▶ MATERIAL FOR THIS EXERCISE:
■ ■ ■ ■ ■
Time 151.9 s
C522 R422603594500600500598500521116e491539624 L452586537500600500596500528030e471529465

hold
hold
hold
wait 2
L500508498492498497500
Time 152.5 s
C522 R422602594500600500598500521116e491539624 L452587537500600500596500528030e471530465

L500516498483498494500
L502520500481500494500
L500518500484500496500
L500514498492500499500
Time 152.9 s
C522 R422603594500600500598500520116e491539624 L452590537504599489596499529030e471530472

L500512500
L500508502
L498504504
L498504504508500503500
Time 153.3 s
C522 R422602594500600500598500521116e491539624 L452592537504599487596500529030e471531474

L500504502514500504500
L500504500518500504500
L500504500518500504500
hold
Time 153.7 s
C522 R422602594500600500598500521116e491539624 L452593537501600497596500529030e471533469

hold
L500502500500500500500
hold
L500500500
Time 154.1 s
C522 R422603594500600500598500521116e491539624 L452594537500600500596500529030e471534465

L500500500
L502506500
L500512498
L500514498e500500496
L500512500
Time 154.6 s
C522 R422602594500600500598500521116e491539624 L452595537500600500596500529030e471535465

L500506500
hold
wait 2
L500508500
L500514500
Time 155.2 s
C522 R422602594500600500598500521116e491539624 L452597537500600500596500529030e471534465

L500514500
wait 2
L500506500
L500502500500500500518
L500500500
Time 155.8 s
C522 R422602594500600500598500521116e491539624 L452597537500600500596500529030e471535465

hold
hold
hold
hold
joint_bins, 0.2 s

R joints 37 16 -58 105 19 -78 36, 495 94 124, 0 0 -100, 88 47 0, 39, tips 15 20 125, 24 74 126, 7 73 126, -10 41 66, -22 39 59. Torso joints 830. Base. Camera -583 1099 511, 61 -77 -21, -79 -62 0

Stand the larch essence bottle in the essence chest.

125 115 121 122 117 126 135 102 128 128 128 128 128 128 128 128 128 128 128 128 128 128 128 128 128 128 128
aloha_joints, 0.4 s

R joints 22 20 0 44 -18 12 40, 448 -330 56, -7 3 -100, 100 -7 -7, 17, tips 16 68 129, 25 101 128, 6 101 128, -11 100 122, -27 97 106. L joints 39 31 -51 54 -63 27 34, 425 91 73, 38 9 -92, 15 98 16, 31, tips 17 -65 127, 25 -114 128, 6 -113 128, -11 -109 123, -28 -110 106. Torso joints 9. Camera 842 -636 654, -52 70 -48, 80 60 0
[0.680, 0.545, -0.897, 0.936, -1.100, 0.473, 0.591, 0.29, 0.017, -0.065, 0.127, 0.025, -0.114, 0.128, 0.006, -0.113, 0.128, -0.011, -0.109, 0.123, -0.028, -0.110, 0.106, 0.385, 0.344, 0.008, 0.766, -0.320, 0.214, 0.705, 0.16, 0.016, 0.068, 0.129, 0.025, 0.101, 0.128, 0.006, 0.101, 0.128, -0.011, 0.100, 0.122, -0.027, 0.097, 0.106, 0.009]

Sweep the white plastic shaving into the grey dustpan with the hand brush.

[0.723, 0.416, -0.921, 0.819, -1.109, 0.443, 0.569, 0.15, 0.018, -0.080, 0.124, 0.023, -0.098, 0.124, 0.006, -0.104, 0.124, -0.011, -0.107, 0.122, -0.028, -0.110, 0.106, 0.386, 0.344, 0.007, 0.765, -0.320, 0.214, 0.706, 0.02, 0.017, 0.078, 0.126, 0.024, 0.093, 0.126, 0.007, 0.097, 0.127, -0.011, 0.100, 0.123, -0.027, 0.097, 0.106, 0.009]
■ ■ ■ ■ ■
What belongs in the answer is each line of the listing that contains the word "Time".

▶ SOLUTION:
Time 151.9 s
Time 152.5 s
Time 152.9 s
Time 153.3 s
Time 153.7 s
Time 154.1 s
Time 154.6 s
Time 155.2 s
Time 155.8 s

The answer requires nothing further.